There was a trend for increasing H+ as PCO2 increased. The correlation for this trend was r = 0.92, P < 0.001 when Patient 5 was excluded from the calculation. This relationship between PCO2 and pH is consistent with previous reports . However, increases in brain PCO2 are associated with increases bicarbonate concentration in brain tissue and cerebrospinal fluid [16-18]. In contrast, in this study, patients with ischemia had higher tissue PCO2 and lower bicarbonate. The depletion of tissue bicarbonate suggests the presence of metabolic acidosis in ischemic patients. This was especially severe in Patient 5, who had cerebral vasospasm. These results suggest that measurement of tissue PCO2 and pH can better define the state of ischemia by evaluating the presence of metabolic acidosis.
It is a concern that the sensing elements of this probe are separated by up to 3 cm in brain tissue. This suggests that different brain regions may be measured during monitoring of PO2, PCO2, and pH. On the cortical surface, brain PO2 varies markedly over a distance of a few millimeters . However, regional PO2 within brain tissue may be less variable [9-11]. The interelectrode distance between the cathode and anode and the need for oxygen to diffuse through the acrylamide gel of the Paratrend 7 Registered Trademark oxygen sensor would expand the tissue region from which oxygen is sampled. CO2 is highly diffusable in brain tissue and local measurements may be influenced by diffusion from surrounding tissue. Further, clinical verification of a compromised circulation in this study probably indicates that a significant portion of brain tissue is affected. This may explain why measures of PO2, PCO2, and pH were internally consistent for validating ischemia within each patient.

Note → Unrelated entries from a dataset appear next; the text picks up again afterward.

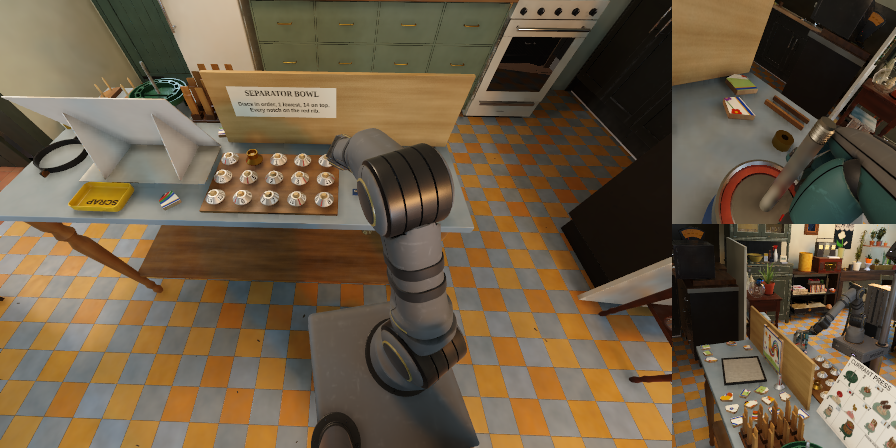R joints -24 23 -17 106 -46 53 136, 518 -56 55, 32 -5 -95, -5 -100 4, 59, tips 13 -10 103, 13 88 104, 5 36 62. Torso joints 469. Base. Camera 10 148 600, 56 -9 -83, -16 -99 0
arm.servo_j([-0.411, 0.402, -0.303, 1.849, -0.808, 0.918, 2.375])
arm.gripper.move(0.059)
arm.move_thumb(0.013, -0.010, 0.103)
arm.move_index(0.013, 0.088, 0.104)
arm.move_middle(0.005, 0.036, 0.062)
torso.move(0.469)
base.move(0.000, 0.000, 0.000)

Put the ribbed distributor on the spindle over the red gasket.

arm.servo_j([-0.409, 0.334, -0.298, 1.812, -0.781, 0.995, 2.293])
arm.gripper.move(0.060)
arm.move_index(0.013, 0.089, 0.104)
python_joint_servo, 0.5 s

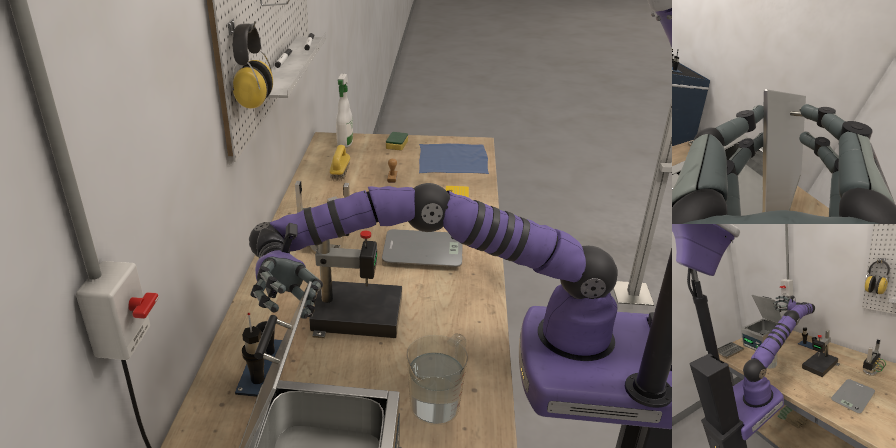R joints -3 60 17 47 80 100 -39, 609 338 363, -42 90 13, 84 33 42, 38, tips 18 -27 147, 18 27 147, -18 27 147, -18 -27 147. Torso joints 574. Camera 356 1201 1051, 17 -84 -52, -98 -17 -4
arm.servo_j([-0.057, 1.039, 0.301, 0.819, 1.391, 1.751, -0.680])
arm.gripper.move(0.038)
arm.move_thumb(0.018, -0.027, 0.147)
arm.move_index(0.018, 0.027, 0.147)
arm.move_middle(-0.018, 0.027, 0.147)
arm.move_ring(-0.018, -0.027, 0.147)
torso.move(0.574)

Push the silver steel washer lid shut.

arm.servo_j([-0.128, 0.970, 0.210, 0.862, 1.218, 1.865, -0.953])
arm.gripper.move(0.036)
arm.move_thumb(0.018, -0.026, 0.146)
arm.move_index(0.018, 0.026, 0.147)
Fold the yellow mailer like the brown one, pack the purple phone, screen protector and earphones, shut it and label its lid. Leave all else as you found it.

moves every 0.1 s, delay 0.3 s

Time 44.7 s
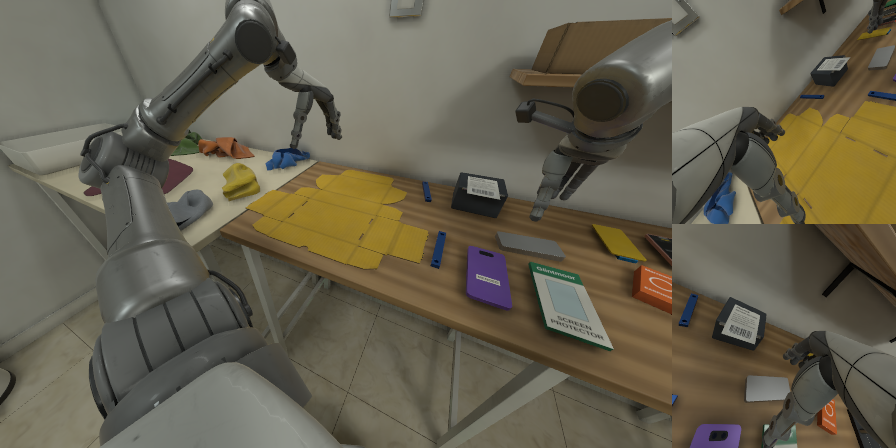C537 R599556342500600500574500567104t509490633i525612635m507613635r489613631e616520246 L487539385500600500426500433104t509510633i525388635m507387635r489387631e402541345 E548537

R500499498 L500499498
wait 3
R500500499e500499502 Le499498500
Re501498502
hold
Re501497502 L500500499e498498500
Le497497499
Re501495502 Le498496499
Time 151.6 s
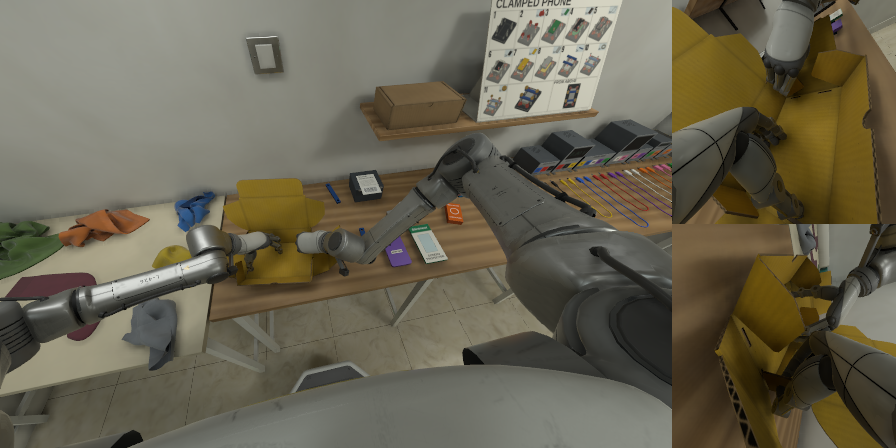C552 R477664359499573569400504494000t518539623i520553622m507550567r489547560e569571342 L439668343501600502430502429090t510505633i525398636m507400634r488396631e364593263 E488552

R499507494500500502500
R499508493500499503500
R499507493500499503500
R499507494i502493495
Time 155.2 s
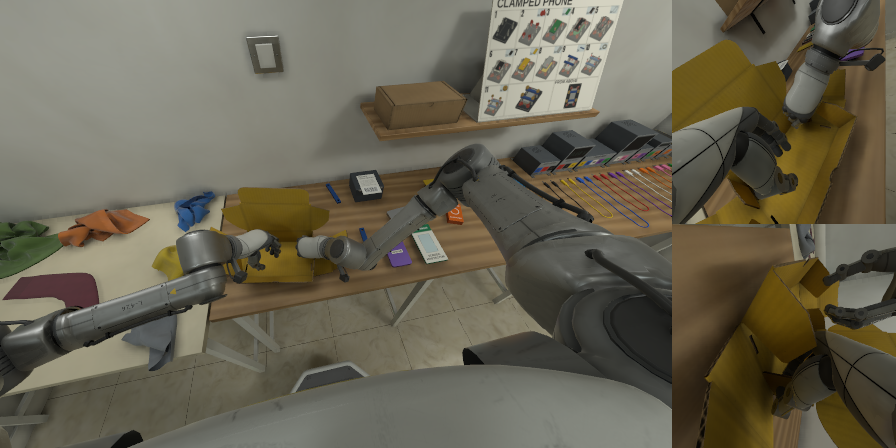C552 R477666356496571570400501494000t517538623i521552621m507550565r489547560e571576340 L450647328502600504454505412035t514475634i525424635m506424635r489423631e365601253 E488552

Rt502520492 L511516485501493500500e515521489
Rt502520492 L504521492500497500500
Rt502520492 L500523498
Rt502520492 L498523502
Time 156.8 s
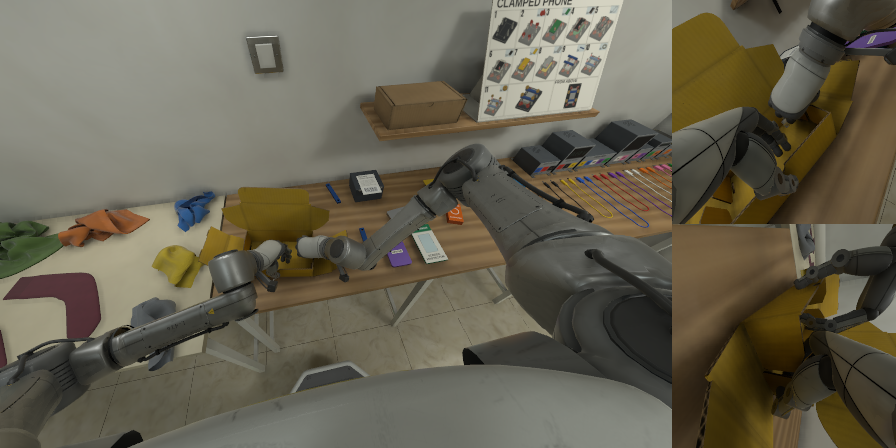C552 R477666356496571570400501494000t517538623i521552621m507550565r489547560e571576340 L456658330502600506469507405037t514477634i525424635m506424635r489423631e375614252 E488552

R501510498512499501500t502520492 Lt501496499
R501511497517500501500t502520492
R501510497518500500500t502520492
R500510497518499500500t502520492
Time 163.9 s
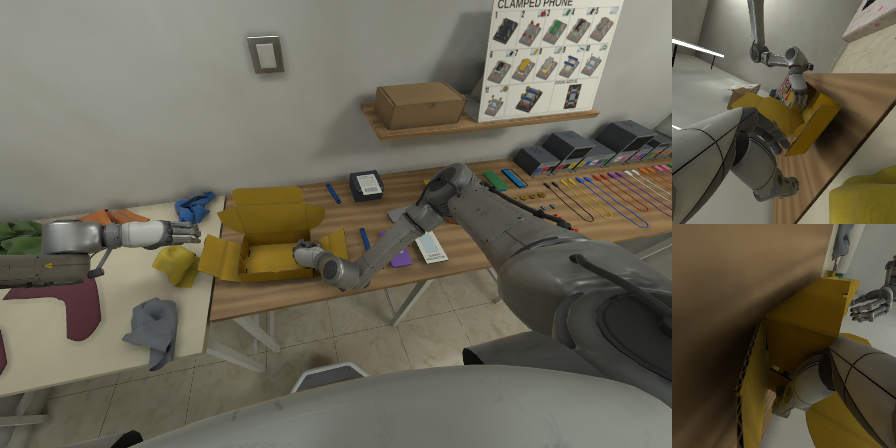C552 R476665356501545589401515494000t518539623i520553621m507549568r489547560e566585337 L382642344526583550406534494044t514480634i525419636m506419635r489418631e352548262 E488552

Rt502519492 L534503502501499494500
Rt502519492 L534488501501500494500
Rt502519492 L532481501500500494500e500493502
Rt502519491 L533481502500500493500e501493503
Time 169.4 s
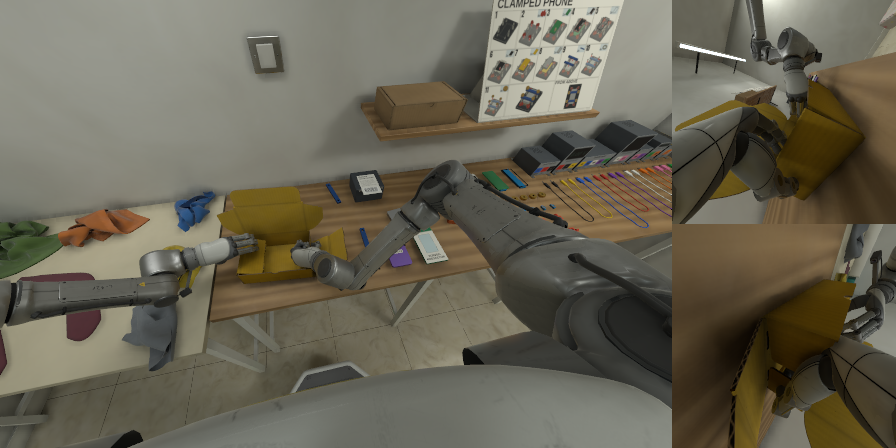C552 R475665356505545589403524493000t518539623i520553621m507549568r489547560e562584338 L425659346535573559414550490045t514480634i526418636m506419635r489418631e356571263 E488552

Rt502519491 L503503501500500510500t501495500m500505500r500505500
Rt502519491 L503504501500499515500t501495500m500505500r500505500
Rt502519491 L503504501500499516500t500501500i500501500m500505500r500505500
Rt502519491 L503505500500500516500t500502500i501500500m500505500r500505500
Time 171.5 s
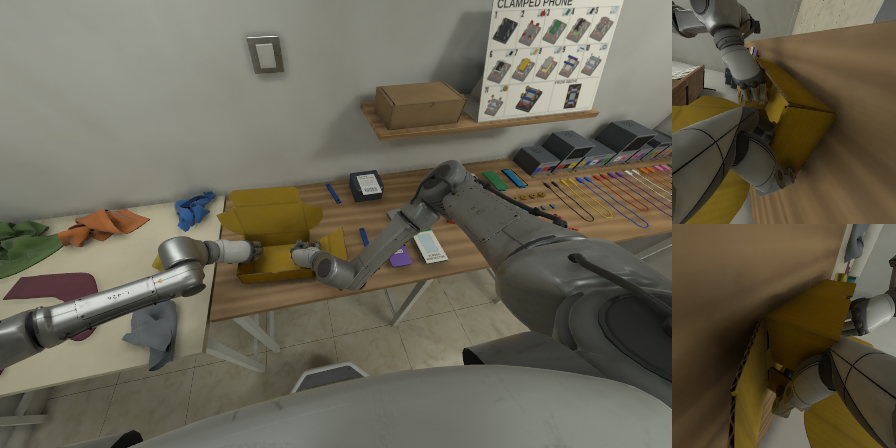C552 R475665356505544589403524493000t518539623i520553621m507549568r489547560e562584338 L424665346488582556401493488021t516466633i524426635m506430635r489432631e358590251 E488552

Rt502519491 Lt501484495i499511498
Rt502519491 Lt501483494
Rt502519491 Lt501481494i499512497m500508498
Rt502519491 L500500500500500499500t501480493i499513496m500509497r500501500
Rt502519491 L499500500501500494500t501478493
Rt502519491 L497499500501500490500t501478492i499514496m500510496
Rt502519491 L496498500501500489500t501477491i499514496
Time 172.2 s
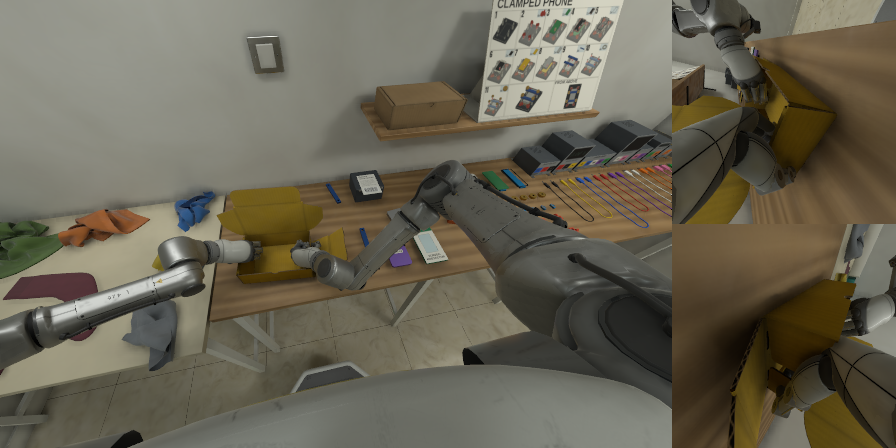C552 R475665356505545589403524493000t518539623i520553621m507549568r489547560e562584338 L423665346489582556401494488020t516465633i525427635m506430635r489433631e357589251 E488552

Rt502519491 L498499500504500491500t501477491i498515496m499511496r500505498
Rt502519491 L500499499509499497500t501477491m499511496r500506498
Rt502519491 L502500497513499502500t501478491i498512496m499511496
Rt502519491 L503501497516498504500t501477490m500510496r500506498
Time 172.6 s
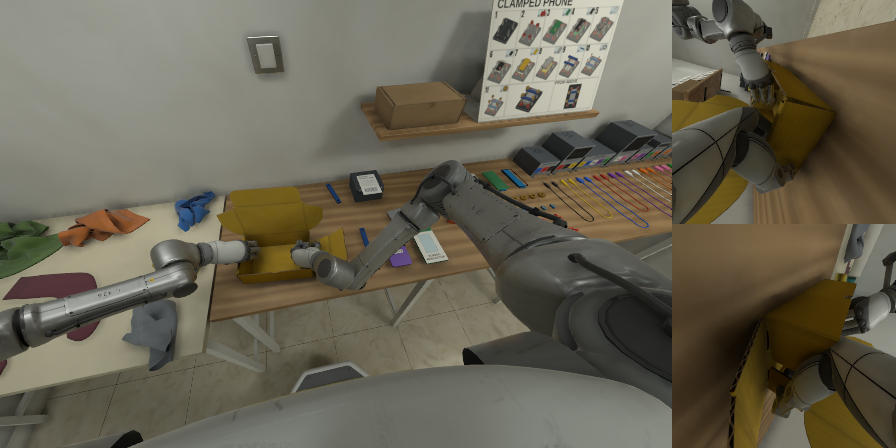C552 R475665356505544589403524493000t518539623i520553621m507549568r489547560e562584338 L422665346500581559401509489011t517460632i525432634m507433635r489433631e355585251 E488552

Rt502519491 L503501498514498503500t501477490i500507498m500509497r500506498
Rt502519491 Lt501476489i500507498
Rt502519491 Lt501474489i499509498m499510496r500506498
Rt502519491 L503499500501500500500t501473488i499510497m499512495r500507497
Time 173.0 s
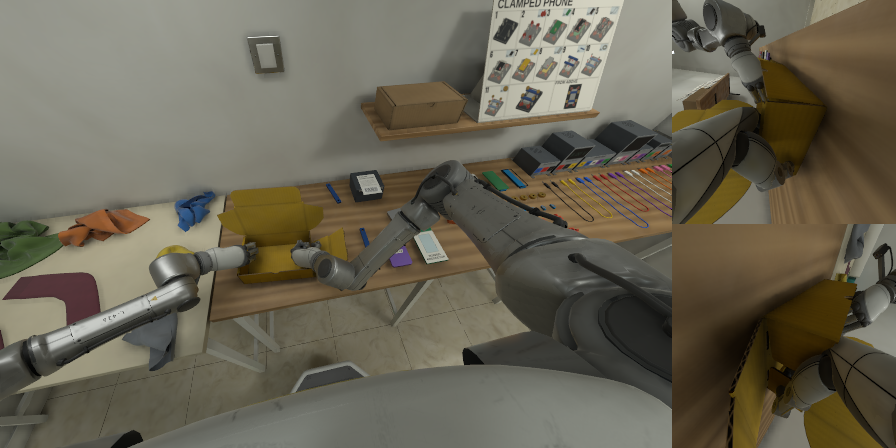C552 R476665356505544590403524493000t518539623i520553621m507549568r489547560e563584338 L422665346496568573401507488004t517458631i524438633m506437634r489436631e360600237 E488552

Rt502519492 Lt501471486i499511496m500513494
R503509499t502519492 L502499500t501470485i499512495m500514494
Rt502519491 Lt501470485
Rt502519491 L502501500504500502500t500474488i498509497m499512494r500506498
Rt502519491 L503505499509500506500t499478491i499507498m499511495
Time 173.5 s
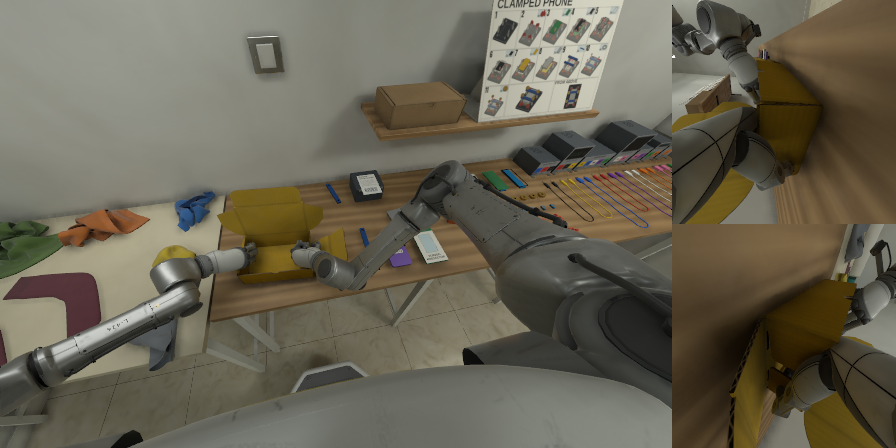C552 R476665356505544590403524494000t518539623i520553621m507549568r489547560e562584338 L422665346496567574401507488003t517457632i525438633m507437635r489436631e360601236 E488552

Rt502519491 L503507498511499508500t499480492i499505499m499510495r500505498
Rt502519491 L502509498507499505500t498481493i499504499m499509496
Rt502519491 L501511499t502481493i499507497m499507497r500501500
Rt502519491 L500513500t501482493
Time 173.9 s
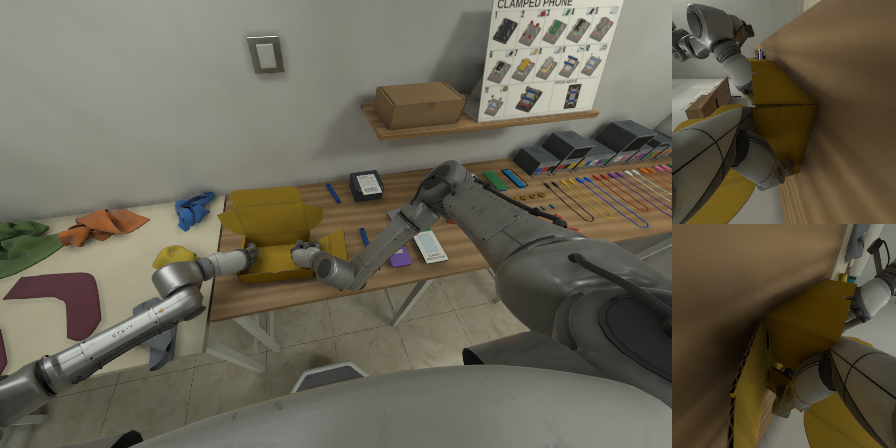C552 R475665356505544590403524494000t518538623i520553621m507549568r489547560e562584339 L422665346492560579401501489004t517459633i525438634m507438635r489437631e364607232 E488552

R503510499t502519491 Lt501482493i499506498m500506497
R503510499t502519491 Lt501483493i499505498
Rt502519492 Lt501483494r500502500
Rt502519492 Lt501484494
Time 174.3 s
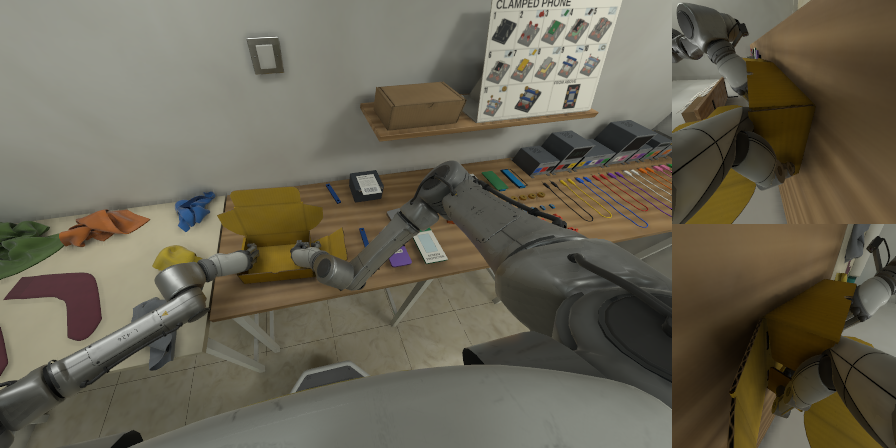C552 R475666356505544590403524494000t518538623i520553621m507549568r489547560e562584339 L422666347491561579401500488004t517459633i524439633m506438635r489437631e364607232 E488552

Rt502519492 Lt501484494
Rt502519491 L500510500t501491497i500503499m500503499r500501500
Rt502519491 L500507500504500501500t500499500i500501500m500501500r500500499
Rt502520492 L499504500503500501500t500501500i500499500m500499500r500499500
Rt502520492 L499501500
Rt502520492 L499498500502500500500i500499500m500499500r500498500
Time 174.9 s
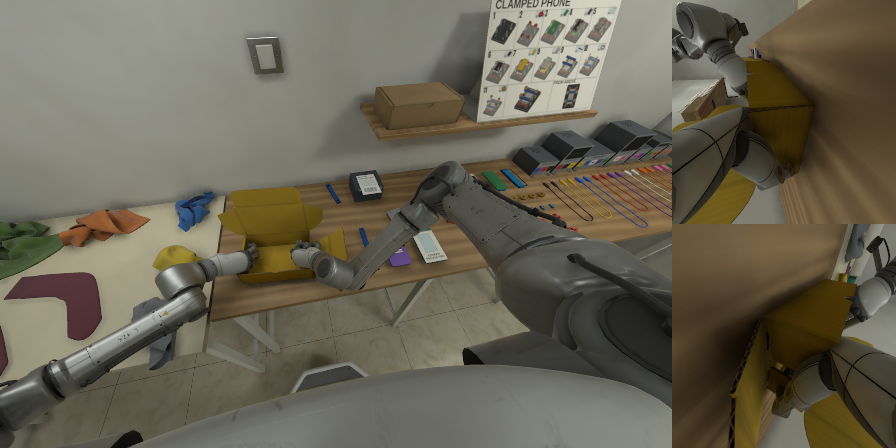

Since this sensor is not designed for tissue measurement, it should be considered whether these measurements are valid. The Clark electrode has been used for measurement of oxygen in animal and human brain tissue previously [9-11] and was calibrated for the measurements made here. One CO2 measurement and two pH measurements lie outside the calibration range constructed for the CO2 and pH sensors, respectively. The confidence limits determined for CO2 and pH would not be valid for these three measures. However, in vivo studies in pigs have shown that the accuracy of blood CO2 and pH measures is not markedly altered when measurements are made beyond the normal calibration range . This suggests that, although the measurements of CO2 and pH outside the calibration range may be less reliable, they are still valid.
Finally, there is the question of whether this sensor is compatible with brain tissue. The sensor is constructed of physiologically inert polyethylene with a covalently bonded surface of heparin. The special bonding process, which does not allow diffusion of heparin from the surface, is a critical design to allow the sensor to remain in arterial blood for up to a week without clotting. We observed no adverse tissue reactions or bleeding when this sensor was inserted into brain tissue. This was facilitated by visual insertion of the sensor and the small size of the sensor (0.5 mm in diameter). We conclude the sensor is physiologically inert, consistent with its design for arterial blood.
In summary, these results show that patients with a compromised cerebral circulation have decreased brain tissue PO2, increased PCO2, and decreased pH compared to noncompromised controls. Evaluation of PCO2 and pH in relation to PO2 suggests that critical ischemia may occur when tissue PO2 decreases below 20 mm Hg. This is consistent with theoretical analyses. Simultaneous measures of brain tissue PO2, PCO2, and pH may improve the evaluation of ischemia in neurosurgical patients.